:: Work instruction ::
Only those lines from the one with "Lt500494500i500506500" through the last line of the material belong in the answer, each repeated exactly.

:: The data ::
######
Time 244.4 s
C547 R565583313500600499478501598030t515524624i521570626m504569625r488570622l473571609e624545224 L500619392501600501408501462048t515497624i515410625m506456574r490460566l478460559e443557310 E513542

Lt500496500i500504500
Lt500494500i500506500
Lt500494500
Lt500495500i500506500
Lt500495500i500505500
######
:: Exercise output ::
Lt500494500i500506500
Lt500494500
Lt500495500i500506500
Lt500495500i500505500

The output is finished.